Есть на Переломе одна такая точка, с которой все видно - и депо оттуда
будто на ладони, и оба товарных парка просматриваются насквозь, и
пакгаузы, и поворотные треугольники, и совсем тоже рядом окрестные леса с
их синим неясным горизонтом. А особенно интересно смотреть с моста, как на
сортиворочной горке распускают веером составы, словно игрушечные издали,
как шныряют под вагонами крохотные сцепщики и башмачники и как разбегаются
своим ходом платформы, цистерны, думпкары, останавливаясь, ровно по
команде. От этого зрелища мне всегда радостно и охота работать, потому что
на горке вечное движение, и чисто там все делается, и, хоть тебе какие
события, она погромыхивает да полязгивает, будто говорит: нет, есть все же
порядок на железной дороге, есть...
Глухаря и раньше я нередко заставал на мосту. Не думаю, чтобы он
специально поднимался туда любоваться видами. Старик, должно быть, просто
перебирался на другую сторону поселка, к своему дому, а крутая виадучная
лестница была уже не для его возраста, и, чтоб сердце стало на место,
Глухарь подолгу отдыхал наверху, сутулился и кашлял. Завижу там его и уж
знаю, что будет. Как только поравняюсь с ним, он, не глядя, отведет назад
свою длинную руку, поймает меня за плечо и притянет к чугунной решетке,
приглашая постоять вдвоем. А рука-то у него хваткая и сильная, привыкшая
обращаться с железом, другой раз даже плечо заболит от такого приглашения.

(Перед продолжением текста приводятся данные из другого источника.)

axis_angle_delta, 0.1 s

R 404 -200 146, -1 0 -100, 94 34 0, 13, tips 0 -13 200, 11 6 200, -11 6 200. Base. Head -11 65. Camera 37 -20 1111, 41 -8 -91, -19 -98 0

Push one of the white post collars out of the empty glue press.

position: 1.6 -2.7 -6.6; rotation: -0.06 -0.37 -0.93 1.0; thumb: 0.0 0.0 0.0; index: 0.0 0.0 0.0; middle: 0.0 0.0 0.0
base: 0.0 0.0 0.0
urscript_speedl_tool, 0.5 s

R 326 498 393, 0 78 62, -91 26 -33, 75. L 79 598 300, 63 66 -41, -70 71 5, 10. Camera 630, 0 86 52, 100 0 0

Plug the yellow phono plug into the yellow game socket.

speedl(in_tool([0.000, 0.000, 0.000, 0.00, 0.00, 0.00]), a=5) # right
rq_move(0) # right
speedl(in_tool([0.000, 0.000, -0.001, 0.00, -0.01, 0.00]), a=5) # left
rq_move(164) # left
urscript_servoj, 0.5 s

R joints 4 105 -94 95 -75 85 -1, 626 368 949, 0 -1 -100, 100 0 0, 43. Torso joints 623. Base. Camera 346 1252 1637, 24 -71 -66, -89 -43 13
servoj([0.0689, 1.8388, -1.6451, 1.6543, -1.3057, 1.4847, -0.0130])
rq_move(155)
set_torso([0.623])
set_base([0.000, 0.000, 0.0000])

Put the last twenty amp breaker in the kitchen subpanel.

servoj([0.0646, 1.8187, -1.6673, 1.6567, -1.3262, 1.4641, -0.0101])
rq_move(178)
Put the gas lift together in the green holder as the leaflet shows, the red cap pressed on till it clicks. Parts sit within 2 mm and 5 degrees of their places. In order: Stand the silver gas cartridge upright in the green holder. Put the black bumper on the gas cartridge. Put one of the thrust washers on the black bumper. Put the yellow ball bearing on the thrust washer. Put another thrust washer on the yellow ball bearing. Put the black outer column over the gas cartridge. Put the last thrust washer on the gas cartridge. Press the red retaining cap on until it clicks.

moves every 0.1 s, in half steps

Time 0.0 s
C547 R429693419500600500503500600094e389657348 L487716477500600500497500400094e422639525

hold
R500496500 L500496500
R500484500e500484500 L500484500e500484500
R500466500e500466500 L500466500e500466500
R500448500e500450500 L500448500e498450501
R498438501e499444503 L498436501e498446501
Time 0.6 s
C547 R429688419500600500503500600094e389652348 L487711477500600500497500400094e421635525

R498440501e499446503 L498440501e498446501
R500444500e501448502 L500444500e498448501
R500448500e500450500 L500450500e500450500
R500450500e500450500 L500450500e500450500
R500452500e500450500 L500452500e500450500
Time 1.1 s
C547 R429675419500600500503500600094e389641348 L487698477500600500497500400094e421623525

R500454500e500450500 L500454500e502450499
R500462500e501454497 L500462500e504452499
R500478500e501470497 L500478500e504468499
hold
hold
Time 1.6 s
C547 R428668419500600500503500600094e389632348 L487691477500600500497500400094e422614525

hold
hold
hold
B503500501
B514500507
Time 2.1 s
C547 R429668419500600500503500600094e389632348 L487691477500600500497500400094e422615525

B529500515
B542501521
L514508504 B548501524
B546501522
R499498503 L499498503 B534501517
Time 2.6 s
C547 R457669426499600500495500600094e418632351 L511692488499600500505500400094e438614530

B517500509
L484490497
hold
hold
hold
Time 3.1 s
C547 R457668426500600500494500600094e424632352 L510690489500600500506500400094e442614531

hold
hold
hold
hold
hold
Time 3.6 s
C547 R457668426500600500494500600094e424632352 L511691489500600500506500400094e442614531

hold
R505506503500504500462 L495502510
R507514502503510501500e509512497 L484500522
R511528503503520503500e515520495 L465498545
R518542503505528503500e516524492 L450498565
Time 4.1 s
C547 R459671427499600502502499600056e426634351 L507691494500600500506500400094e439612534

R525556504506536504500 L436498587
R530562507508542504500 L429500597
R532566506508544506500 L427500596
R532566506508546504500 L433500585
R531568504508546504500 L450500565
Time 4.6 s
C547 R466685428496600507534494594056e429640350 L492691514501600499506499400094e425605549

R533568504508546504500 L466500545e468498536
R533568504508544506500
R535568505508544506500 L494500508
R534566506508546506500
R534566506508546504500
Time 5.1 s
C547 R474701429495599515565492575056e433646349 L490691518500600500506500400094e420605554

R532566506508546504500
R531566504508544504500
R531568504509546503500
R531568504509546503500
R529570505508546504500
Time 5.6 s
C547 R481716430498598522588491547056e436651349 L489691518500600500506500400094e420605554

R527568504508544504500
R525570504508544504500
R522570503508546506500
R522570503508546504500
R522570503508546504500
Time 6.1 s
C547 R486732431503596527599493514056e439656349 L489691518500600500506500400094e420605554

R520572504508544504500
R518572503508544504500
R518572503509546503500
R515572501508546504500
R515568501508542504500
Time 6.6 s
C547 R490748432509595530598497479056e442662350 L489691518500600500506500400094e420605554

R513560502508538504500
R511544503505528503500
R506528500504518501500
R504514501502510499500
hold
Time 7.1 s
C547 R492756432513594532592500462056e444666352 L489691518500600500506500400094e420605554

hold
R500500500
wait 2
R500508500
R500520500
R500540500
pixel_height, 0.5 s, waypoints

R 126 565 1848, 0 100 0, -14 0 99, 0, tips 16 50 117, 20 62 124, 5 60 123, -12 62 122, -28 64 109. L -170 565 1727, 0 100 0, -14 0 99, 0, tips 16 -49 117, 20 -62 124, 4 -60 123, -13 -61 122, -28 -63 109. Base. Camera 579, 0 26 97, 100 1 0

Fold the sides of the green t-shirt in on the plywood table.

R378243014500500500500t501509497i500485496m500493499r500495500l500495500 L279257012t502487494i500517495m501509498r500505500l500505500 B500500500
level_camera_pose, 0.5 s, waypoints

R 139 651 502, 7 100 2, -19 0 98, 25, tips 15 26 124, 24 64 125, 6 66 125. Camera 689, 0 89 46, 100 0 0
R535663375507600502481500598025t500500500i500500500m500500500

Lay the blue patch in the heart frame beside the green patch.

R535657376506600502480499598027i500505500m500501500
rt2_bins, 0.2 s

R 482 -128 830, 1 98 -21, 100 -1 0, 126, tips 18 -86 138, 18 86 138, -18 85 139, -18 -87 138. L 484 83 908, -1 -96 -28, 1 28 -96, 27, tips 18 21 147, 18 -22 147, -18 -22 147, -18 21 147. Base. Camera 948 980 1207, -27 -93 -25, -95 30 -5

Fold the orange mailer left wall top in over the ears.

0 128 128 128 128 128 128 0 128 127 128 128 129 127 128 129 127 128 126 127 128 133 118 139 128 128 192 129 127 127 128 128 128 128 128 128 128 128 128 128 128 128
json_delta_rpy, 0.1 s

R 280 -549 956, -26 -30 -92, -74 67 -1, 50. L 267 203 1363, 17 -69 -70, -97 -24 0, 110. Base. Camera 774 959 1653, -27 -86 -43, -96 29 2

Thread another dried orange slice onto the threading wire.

Но это ничего, со стариком хорошо. Он молчит, разглядывает станцию, будто
что-то свое вспоминает, и на неподвижном его лице ничего не прочитаешь.
Иногда только вздохнет поглубже, не спуская глаз с сортировки, протянет
уважительно, задумчиво:
- Да-а-а...
А через минуту вдруг вскрикнет отрывисто и лихо:
- Да!
Глухарь вообще тяжел на язык. Рыбачим когда, он тоже такой. Сидит у
костра вечером, рассматривает тяжелые корни кедров, округлые густые
вершины и чуть слышно, шепотом обращается в мутнеющую глубину:
- Тайга-а-а...
И у меня перед глазами плывет вся она, от Урала до океана, зеленая,
одинаковая как бы, а на самом деле разная каждой своей хвоинкой, с
бездонными тайнами в любом листочке и любом семени...
- Тайга! - крикнет тут Глухарь грозно, так что я дрогну.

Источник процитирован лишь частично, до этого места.